I don't quite know what to make of your repeated comments about us making a "persistent effort"... do you mean you would be more convinced if we said less? The fact that we express disagreement with ideas your expressing must mean there's something to them?? I can stop responding to you if you want...?

In practice the majority of male-male same sex couples choose not to raise children, whereas a significant number of female-female same sex couples do choose to have or adopt children. Since people on this board tend, as far as I can tell, to be predominantly male or past child-bearing age, there's probably very very few people here who are currently in same sex relationships and currently raising children in them. So that topic of conversation's probably just not very relevant to most people here, whereas the legalization of same-sex marriage is a lot more relevant to a lot of us.

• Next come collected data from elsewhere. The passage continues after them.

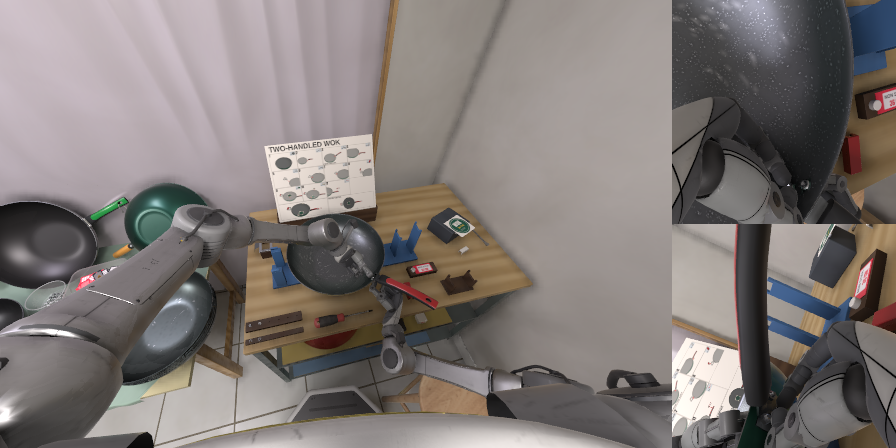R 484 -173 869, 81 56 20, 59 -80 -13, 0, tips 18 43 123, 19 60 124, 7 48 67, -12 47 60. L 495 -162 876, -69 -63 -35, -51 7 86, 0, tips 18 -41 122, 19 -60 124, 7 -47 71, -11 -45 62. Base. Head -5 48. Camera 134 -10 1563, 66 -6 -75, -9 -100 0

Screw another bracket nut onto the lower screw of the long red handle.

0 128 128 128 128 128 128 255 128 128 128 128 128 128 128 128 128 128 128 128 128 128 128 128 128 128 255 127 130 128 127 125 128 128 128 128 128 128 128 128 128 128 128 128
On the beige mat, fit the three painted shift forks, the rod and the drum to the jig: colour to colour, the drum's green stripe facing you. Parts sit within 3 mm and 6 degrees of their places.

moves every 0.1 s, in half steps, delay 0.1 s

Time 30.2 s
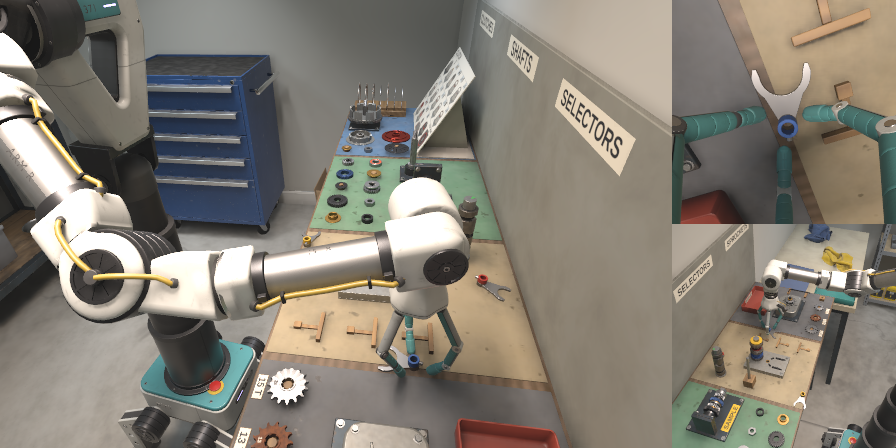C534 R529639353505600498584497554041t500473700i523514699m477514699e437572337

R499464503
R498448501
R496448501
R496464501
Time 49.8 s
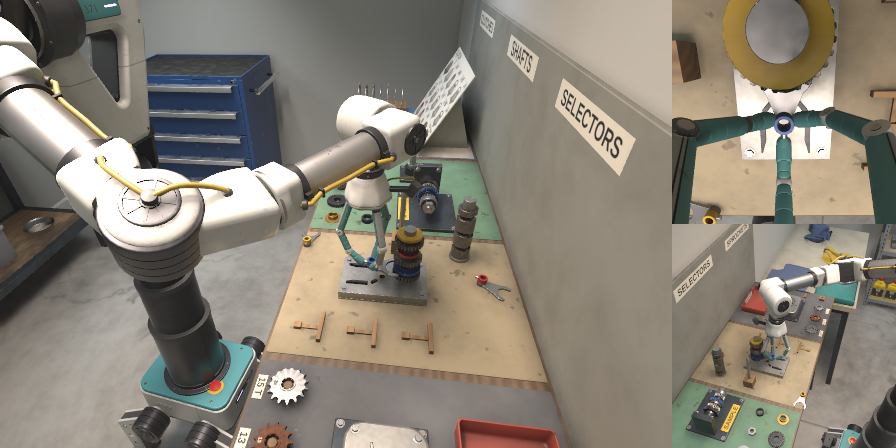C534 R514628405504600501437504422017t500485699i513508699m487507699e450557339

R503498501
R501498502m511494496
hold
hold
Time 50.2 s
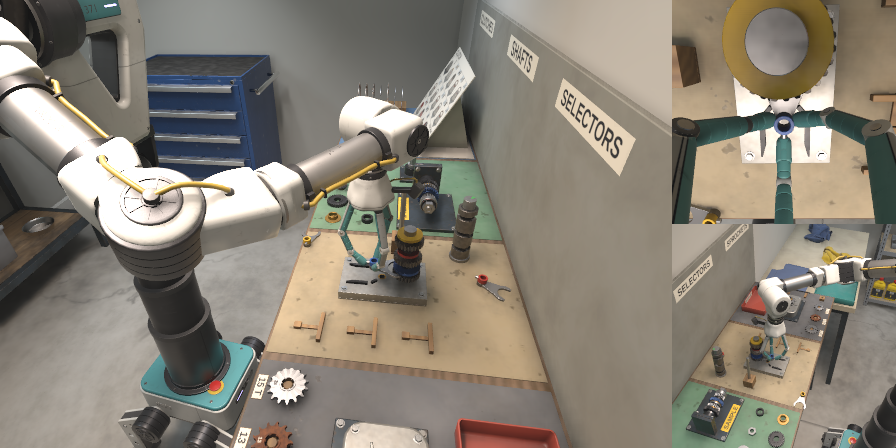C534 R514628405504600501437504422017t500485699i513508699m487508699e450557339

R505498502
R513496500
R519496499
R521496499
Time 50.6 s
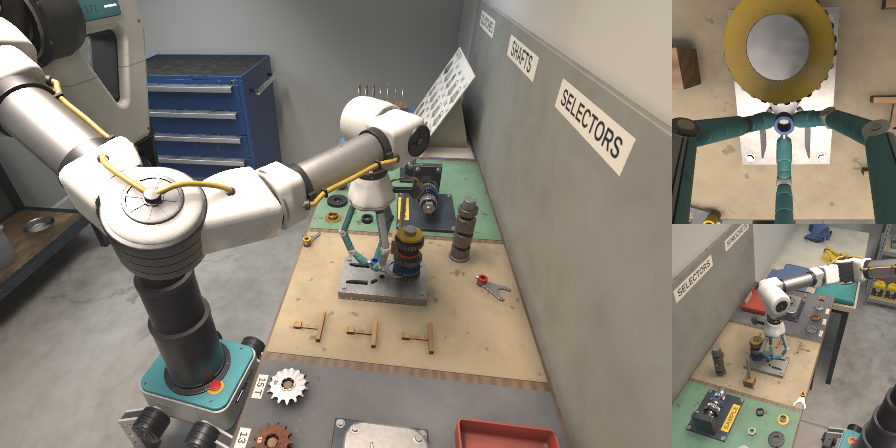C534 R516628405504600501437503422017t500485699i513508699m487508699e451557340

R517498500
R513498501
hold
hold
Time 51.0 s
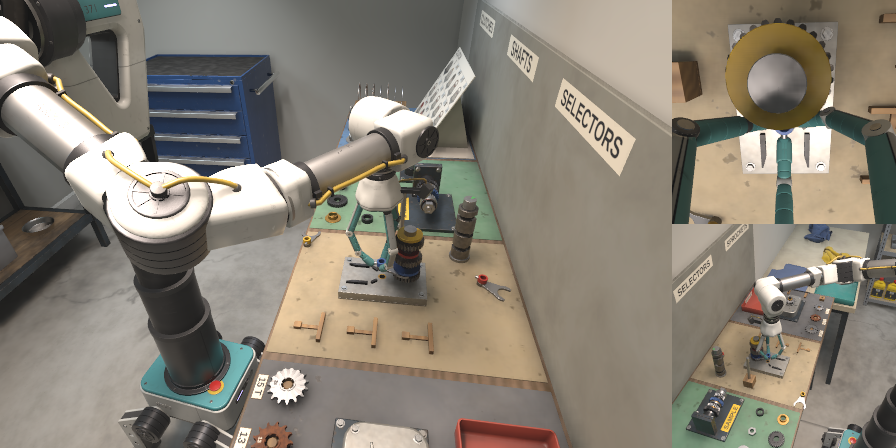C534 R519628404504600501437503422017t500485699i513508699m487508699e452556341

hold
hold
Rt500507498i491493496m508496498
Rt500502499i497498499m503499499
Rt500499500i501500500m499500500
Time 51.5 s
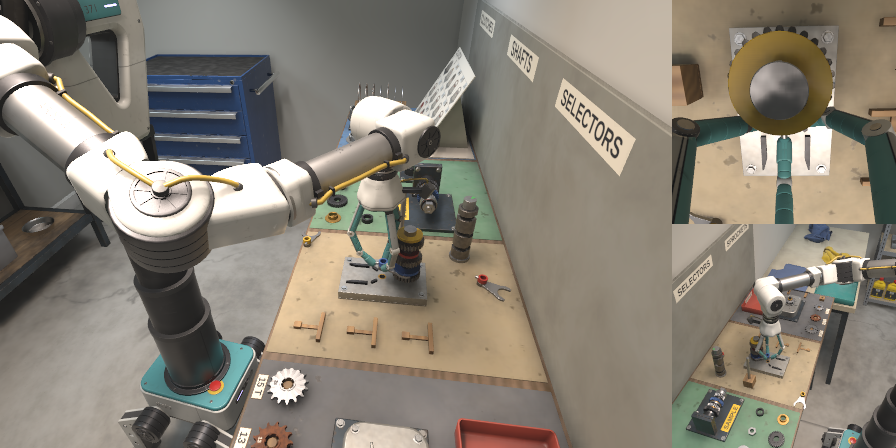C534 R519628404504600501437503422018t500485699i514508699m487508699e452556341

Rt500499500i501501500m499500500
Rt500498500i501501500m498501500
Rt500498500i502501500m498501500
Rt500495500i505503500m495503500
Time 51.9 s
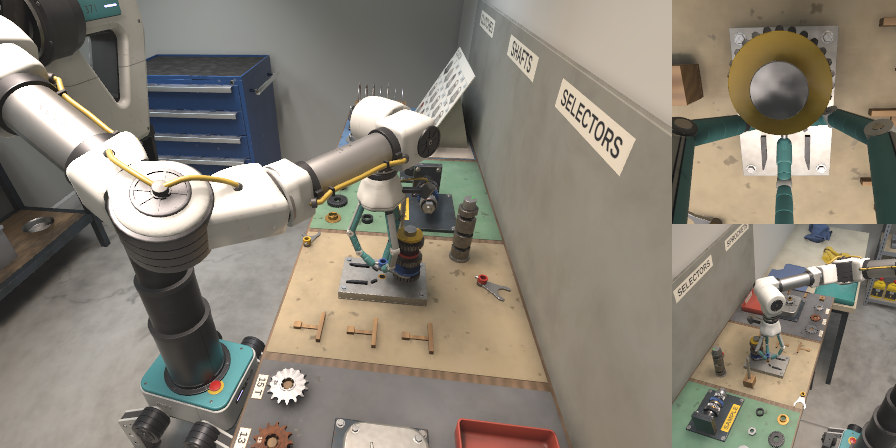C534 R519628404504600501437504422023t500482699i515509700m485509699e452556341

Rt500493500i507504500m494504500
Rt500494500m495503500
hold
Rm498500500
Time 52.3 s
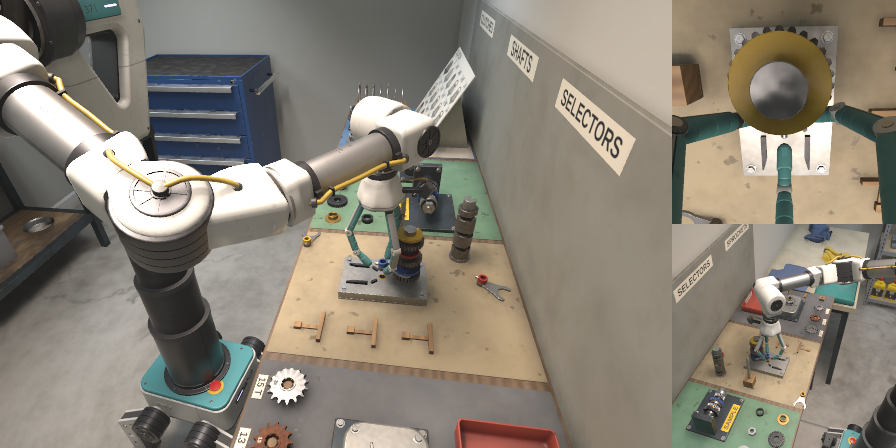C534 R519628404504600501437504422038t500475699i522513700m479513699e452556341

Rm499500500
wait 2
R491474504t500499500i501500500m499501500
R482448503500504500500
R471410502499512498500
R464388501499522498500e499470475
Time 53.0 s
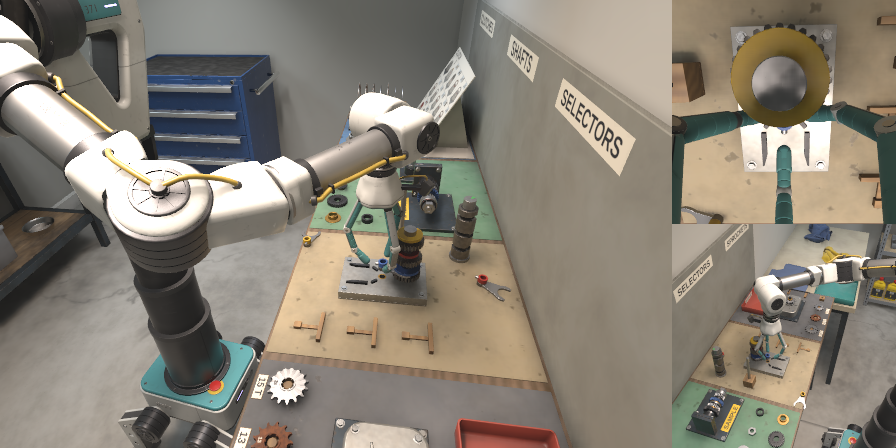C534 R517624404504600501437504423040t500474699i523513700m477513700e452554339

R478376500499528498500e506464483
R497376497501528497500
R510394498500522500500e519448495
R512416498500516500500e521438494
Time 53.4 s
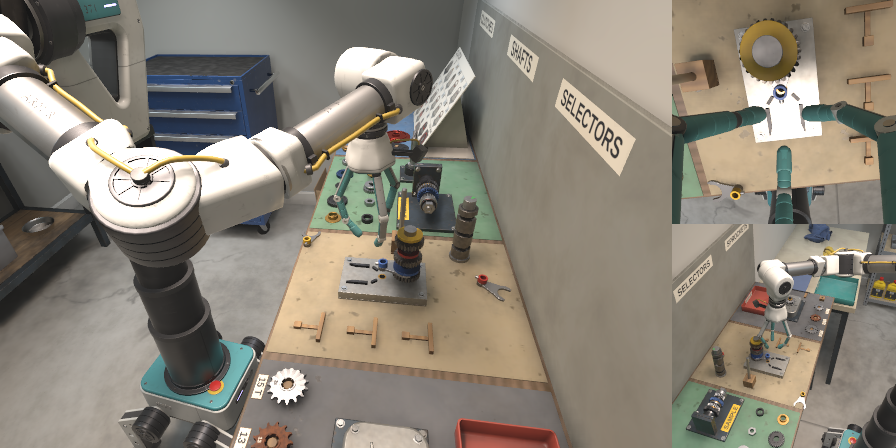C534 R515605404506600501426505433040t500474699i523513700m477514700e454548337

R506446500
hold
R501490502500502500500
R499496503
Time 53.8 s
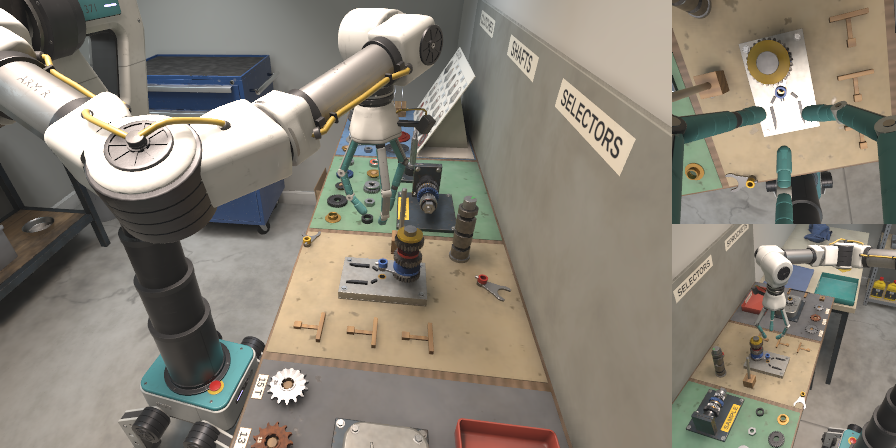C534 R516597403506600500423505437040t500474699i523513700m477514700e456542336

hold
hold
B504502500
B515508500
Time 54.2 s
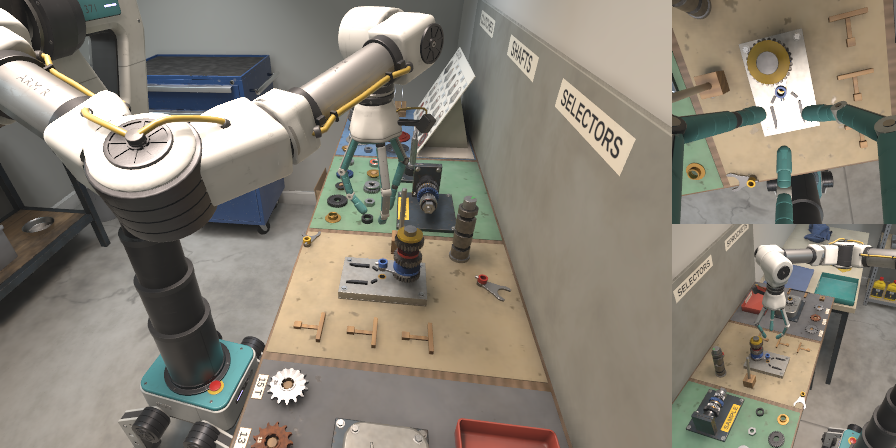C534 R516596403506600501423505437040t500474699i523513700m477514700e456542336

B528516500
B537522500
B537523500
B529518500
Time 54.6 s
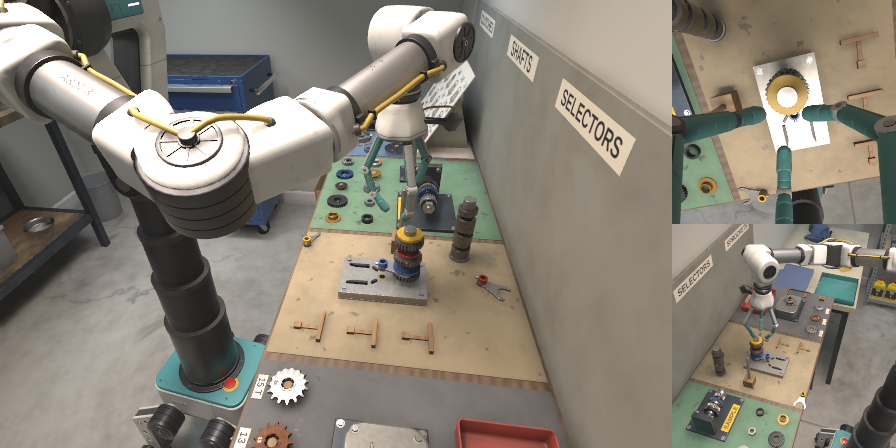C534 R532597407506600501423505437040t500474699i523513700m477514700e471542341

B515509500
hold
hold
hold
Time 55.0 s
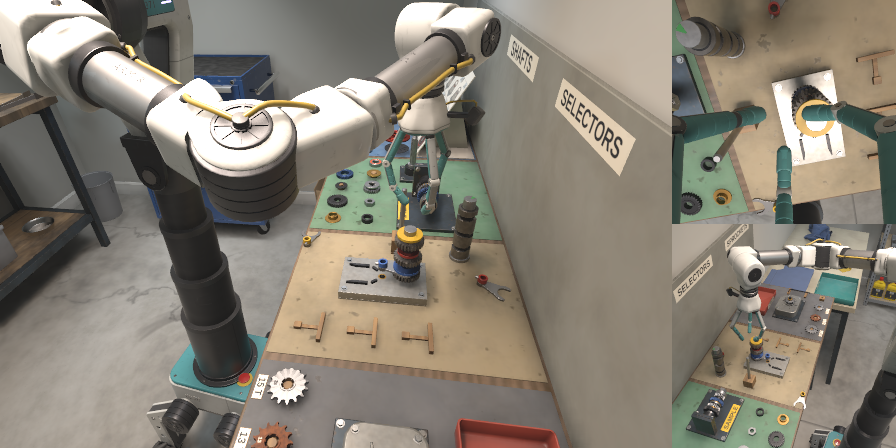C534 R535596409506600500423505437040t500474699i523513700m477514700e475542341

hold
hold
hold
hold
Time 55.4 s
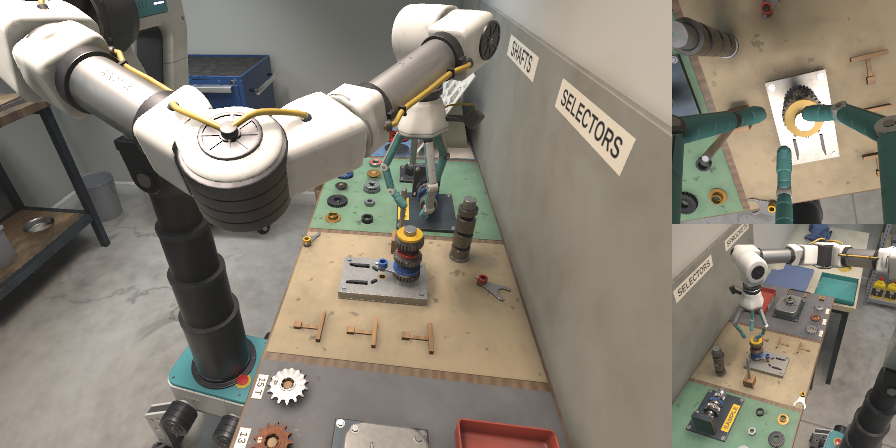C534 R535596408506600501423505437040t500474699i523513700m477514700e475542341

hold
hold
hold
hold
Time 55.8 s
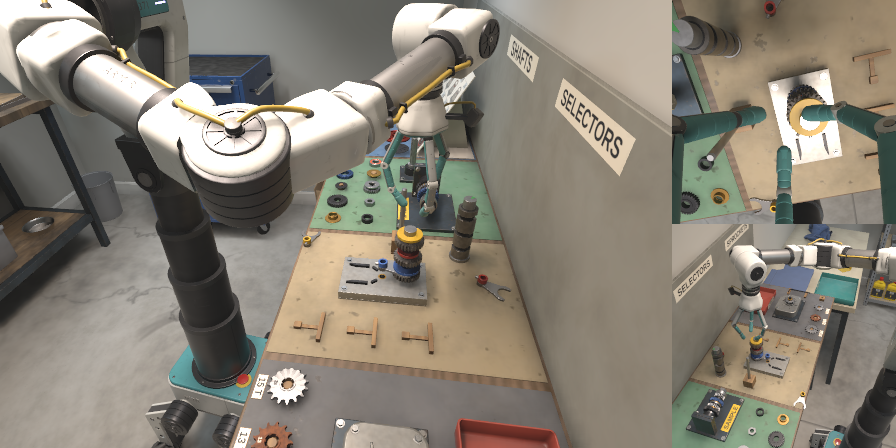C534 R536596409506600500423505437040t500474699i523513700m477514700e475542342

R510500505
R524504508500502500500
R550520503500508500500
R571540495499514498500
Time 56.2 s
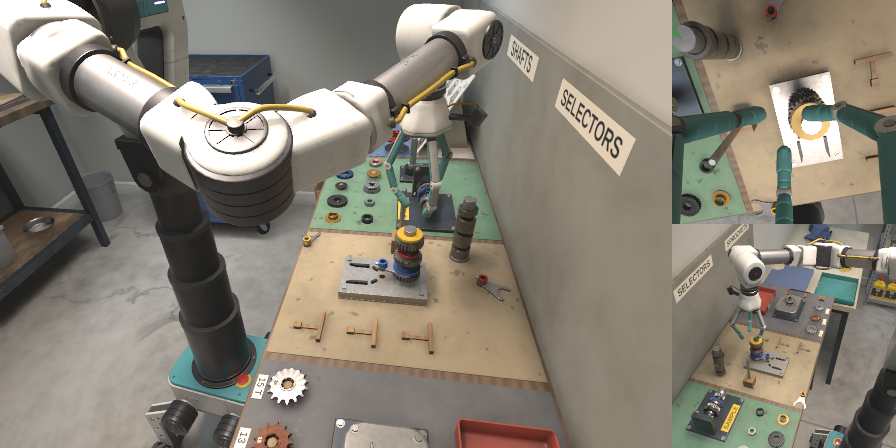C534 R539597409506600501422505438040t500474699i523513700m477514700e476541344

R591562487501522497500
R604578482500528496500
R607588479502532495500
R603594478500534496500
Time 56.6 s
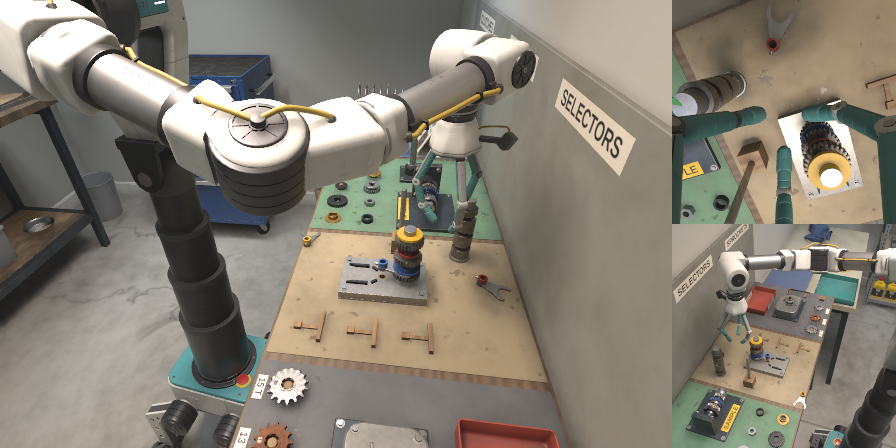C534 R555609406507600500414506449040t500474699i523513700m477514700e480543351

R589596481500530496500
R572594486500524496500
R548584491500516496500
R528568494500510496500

And it seems to me that the issue you point to basically boils down to "same sex couples need to fill in more paperwork when having children". I might be a weird person for saying this, but I don't particularly object to filling out the occasional form and kind of enjoying working through my tax return (although I hear NZ tax returns are trivially simple compared to US ones, so enjoyment of that may vary by country, and probably enjoyment varies by whether you get a rebate or have to pay more tax!). What I hear you saying is that if I lived in France and wanted children I'd have to fill out some forms once the child were born, whereas if I was straight I'd have to fill out less forms (or possibly no forms? Though you must have birth certificates or something right?). I just can't see that having to do a little bit of paperwork is a serious thing. While you can repeat the statement that "Ah, but the very existence of that paperwork must illustrate some fundamental difference between gay and straight couples" all you like, I would point out that if in fact the only result of that 'fundamental' difference is a small amount of paperwork, then it's hardly a very fundamental difference is it?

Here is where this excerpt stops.